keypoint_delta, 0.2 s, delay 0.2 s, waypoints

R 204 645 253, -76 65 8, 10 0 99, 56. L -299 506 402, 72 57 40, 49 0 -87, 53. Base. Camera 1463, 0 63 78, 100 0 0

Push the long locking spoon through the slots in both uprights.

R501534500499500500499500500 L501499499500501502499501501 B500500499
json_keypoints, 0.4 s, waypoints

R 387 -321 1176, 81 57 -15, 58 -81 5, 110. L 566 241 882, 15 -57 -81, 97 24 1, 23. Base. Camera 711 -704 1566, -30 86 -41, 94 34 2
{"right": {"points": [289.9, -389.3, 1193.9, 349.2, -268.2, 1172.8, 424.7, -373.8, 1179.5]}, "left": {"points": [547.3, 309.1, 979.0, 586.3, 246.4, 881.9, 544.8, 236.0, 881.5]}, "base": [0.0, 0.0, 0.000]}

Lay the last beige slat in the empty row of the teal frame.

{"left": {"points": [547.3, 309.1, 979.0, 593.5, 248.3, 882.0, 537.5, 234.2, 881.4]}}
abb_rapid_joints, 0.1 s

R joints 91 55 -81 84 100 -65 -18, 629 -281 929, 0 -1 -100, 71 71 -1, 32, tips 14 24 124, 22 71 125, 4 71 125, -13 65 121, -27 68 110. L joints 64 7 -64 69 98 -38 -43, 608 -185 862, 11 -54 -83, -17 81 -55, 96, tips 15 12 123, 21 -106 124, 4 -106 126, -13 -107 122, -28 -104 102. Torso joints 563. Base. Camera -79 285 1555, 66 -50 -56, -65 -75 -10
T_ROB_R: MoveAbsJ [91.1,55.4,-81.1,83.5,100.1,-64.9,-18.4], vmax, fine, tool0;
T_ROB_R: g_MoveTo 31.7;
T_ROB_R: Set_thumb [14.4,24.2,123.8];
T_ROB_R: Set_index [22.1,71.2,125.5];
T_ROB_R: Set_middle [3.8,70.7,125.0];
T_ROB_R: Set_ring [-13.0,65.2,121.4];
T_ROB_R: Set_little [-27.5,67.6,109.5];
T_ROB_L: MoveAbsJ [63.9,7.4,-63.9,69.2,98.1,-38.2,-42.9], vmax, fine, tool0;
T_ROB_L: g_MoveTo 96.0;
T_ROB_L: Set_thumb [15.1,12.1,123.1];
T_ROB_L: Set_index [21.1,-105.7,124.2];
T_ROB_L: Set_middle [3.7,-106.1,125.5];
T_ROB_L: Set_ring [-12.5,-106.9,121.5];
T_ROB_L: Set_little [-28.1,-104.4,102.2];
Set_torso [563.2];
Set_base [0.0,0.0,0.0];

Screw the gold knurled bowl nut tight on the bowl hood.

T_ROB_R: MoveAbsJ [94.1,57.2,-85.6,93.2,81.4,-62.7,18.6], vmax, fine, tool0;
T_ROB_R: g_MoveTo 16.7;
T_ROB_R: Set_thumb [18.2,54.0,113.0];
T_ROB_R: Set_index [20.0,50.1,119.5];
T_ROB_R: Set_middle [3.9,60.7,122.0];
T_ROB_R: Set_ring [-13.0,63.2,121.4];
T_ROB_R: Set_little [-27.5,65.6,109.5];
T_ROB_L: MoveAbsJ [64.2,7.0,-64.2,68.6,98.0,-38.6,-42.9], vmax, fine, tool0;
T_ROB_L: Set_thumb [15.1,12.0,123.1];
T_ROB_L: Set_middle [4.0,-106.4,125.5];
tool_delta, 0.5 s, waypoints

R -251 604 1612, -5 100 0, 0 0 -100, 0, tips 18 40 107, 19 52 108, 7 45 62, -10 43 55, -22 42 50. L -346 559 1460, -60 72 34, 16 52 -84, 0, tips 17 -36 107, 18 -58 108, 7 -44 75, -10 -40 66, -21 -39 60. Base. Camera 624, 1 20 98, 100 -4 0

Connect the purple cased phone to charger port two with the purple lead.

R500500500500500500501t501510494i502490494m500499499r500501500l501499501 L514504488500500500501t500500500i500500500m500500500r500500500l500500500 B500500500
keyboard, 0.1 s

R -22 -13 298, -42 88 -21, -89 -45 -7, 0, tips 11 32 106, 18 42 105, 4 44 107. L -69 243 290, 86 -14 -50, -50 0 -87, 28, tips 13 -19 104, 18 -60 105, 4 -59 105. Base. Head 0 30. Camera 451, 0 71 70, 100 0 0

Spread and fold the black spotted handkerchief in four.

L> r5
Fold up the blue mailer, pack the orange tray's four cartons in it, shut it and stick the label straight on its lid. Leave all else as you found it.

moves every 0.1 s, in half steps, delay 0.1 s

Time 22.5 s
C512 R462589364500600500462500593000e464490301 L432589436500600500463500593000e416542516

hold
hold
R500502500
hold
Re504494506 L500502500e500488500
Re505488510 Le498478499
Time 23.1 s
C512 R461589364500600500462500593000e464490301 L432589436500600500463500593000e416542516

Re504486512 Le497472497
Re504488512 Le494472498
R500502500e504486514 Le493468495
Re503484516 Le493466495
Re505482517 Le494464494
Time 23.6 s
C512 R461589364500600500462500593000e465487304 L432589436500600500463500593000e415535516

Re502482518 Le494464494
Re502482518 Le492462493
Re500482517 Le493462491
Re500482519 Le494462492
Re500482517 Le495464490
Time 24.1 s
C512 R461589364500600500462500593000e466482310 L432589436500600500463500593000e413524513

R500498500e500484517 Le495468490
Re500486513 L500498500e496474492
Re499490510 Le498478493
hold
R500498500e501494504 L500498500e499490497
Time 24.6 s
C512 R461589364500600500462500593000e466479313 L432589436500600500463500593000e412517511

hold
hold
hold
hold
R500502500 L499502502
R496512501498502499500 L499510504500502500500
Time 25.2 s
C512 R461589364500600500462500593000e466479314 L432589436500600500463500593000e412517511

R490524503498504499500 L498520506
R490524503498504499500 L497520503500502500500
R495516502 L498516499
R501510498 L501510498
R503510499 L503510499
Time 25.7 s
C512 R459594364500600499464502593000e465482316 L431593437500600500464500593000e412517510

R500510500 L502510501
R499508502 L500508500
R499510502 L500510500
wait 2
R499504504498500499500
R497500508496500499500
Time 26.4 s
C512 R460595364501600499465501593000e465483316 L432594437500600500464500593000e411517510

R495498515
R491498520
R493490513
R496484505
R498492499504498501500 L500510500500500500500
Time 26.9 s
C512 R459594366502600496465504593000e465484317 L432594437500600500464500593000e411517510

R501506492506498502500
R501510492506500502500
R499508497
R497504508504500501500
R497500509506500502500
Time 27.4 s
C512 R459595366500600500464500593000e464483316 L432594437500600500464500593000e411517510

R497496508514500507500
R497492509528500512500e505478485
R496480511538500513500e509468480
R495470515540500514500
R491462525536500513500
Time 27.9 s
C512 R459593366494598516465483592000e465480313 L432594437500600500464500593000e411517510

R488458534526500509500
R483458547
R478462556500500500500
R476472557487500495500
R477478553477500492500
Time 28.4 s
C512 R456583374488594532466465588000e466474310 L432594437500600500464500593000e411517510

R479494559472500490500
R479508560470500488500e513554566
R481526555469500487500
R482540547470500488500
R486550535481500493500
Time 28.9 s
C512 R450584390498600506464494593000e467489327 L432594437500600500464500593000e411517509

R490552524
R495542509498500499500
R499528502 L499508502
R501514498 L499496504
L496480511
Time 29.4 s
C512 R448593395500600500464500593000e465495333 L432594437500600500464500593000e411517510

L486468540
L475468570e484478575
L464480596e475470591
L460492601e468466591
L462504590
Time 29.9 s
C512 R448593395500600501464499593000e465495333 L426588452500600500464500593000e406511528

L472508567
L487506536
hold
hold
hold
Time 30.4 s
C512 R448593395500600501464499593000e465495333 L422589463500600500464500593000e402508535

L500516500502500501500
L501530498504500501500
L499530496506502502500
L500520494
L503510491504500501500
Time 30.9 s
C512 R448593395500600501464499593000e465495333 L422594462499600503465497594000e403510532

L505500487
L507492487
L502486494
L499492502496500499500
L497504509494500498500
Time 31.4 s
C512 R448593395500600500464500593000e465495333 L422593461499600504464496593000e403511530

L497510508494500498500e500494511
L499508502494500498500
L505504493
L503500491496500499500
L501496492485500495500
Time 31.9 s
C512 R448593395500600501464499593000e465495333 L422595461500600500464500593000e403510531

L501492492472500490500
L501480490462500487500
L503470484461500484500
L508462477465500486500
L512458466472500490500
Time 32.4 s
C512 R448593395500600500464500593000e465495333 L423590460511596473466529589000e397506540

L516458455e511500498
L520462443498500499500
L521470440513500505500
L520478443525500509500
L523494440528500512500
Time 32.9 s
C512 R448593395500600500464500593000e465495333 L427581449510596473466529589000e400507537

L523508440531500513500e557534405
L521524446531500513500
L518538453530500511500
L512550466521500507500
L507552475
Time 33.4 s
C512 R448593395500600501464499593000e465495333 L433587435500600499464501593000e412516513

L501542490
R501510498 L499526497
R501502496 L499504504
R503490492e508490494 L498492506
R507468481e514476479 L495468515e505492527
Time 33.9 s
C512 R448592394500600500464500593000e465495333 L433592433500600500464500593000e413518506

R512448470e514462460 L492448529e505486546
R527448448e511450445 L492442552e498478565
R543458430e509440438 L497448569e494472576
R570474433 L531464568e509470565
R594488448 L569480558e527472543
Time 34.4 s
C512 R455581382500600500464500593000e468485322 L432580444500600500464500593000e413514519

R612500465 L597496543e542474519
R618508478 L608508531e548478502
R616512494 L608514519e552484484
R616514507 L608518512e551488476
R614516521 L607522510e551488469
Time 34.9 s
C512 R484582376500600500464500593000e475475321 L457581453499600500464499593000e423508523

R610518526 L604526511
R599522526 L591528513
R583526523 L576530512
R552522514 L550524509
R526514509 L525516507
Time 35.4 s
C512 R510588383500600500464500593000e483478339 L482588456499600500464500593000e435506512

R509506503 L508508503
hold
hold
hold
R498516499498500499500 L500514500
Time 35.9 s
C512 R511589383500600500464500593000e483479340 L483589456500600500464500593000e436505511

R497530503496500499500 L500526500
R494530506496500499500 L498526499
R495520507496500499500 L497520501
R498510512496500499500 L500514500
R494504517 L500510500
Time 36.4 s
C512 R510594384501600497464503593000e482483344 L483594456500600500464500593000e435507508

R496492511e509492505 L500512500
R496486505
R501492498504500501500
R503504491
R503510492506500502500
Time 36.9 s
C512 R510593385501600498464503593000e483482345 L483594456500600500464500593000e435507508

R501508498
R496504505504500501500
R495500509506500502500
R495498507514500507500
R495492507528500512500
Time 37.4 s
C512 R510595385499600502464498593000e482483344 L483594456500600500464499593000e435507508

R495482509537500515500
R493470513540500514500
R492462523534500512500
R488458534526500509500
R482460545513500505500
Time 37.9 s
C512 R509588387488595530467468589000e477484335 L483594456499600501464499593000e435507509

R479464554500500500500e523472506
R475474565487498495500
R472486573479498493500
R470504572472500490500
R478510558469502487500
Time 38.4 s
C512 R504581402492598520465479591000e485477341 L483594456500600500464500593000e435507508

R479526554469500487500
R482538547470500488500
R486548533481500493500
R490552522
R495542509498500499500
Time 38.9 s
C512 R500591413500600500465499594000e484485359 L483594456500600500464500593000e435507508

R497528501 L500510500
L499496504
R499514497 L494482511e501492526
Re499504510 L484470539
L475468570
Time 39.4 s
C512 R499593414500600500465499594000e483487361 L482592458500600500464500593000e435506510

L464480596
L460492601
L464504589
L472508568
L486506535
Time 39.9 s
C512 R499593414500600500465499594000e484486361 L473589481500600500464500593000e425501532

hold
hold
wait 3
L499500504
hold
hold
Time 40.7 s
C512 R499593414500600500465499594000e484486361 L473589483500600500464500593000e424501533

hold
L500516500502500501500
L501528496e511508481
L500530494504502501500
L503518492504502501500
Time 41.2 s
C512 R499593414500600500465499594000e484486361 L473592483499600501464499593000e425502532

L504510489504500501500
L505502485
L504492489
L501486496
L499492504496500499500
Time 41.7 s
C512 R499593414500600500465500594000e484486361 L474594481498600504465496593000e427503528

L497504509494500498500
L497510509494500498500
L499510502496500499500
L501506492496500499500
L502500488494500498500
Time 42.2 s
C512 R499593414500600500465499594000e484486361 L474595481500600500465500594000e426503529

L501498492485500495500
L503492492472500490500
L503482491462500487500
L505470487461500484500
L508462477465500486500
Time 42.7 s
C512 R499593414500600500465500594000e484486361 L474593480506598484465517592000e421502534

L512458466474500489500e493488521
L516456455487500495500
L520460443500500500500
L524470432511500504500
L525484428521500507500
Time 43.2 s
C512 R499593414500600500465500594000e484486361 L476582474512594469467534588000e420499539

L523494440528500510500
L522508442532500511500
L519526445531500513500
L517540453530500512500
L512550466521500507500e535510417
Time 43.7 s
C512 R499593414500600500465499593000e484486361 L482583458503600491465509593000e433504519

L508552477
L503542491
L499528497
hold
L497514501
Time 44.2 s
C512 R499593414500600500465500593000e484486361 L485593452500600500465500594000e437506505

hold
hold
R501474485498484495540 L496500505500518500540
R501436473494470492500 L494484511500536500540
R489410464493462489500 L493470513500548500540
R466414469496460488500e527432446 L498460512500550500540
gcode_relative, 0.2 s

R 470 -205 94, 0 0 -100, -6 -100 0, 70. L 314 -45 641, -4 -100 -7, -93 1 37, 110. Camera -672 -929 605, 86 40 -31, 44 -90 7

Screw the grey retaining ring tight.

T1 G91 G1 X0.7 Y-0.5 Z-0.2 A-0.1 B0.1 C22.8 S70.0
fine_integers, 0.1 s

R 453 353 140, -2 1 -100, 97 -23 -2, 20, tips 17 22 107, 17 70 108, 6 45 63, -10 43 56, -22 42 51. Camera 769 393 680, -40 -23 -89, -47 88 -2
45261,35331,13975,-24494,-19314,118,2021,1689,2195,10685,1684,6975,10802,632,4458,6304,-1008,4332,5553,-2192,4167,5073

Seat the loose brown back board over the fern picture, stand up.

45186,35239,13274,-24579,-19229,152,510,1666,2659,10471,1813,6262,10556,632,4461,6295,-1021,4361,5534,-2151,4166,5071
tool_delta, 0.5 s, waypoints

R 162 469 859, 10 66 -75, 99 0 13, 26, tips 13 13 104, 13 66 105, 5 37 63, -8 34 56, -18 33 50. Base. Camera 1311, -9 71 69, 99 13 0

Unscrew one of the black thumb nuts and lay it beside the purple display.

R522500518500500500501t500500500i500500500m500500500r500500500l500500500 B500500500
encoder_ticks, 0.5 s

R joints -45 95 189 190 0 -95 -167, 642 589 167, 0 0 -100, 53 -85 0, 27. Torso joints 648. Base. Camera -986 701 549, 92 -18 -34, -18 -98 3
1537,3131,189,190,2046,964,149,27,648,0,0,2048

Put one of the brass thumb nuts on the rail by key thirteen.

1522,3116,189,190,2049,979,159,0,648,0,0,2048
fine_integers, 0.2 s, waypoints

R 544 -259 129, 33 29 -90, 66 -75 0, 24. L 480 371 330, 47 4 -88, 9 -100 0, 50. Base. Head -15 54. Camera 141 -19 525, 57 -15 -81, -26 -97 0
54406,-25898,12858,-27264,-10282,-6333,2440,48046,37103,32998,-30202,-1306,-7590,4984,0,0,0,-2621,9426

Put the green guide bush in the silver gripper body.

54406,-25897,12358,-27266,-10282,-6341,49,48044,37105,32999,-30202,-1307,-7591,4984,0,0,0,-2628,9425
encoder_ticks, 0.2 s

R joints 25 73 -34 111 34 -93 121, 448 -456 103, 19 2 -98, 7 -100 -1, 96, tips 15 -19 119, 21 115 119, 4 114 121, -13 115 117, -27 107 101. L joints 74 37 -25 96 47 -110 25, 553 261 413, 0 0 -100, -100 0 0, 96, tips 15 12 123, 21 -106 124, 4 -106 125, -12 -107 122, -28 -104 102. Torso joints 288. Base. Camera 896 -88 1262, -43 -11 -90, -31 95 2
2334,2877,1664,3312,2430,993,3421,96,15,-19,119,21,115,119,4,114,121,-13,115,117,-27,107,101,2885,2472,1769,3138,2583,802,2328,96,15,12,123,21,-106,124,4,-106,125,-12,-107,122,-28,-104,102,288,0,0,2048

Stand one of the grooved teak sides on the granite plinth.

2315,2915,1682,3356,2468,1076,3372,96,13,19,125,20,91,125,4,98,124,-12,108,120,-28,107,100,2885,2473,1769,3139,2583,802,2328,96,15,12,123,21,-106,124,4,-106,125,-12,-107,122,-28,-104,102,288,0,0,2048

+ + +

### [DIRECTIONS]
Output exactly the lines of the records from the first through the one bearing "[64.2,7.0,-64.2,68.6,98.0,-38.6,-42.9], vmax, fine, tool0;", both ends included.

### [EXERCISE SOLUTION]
keypoint_delta, 0.2 s, delay 0.2 s, waypoints

R 204 645 253, -76 65 8, 10 0 99, 56. L -299 506 402, 72 57 40, 49 0 -87, 53. Base. Camera 1463, 0 63 78, 100 0 0

Push the long locking spoon through the slots in both uprights.

R501534500499500500499500500 L501499499500501502499501501 B500500499
json_keypoints, 0.4 s, waypoints

R 387 -321 1176, 81 57 -15, 58 -81 5, 110. L 566 241 882, 15 -57 -81, 97 24 1, 23. Base. Camera 711 -704 1566, -30 86 -41, 94 34 2
{"right": {"points": [289.9, -389.3, 1193.9, 349.2, -268.2, 1172.8, 424.7, -373.8, 1179.5]}, "left": {"points": [547.3, 309.1, 979.0, 586.3, 246.4, 881.9, 544.8, 236.0, 881.5]}, "base": [0.0, 0.0, 0.000]}

Lay the last beige slat in the empty row of the teal frame.

{"left": {"points": [547.3, 309.1, 979.0, 593.5, 248.3, 882.0, 537.5, 234.2, 881.4]}}
abb_rapid_joints, 0.1 s

R joints 91 55 -81 84 100 -65 -18, 629 -281 929, 0 -1 -100, 71 71 -1, 32, tips 14 24 124, 22 71 125, 4 71 125, -13 65 121, -27 68 110. L joints 64 7 -64 69 98 -38 -43, 608 -185 862, 11 -54 -83, -17 81 -55, 96, tips 15 12 123, 21 -106 124, 4 -106 126, -13 -107 122, -28 -104 102. Torso joints 563. Base. Camera -79 285 1555, 66 -50 -56, -65 -75 -10
T_ROB_R: MoveAbsJ [91.1,55.4,-81.1,83.5,100.1,-64.9,-18.4], vmax, fine, tool0;
T_ROB_R: g_MoveTo 31.7;
T_ROB_R: Set_thumb [14.4,24.2,123.8];
T_ROB_R: Set_index [22.1,71.2,125.5];
T_ROB_R: Set_middle [3.8,70.7,125.0];
T_ROB_R: Set_ring [-13.0,65.2,121.4];
T_ROB_R: Set_little [-27.5,67.6,109.5];
T_ROB_L: MoveAbsJ [63.9,7.4,-63.9,69.2,98.1,-38.2,-42.9], vmax, fine, tool0;
T_ROB_L: g_MoveTo 96.0;
T_ROB_L: Set_thumb [15.1,12.1,123.1];
T_ROB_L: Set_index [21.1,-105.7,124.2];
T_ROB_L: Set_middle [3.7,-106.1,125.5];
T_ROB_L: Set_ring [-12.5,-106.9,121.5];
T_ROB_L: Set_little [-28.1,-104.4,102.2];
Set_torso [563.2];
Set_base [0.0,0.0,0.0];

Screw the gold knurled bowl nut tight on the bowl hood.

T_ROB_R: MoveAbsJ [94.1,57.2,-85.6,93.2,81.4,-62.7,18.6], vmax, fine, tool0;
T_ROB_R: g_MoveTo 16.7;
T_ROB_R: Set_thumb [18.2,54.0,113.0];
T_ROB_R: Set_index [20.0,50.1,119.5];
T_ROB_R: Set_middle [3.9,60.7,122.0];
T_ROB_R: Set_ring [-13.0,63.2,121.4];
T_ROB_R: Set_little [-27.5,65.6,109.5];
T_ROB_L: MoveAbsJ [64.2,7.0,-64.2,68.6,98.0,-38.6,-42.9], vmax, fine, tool0;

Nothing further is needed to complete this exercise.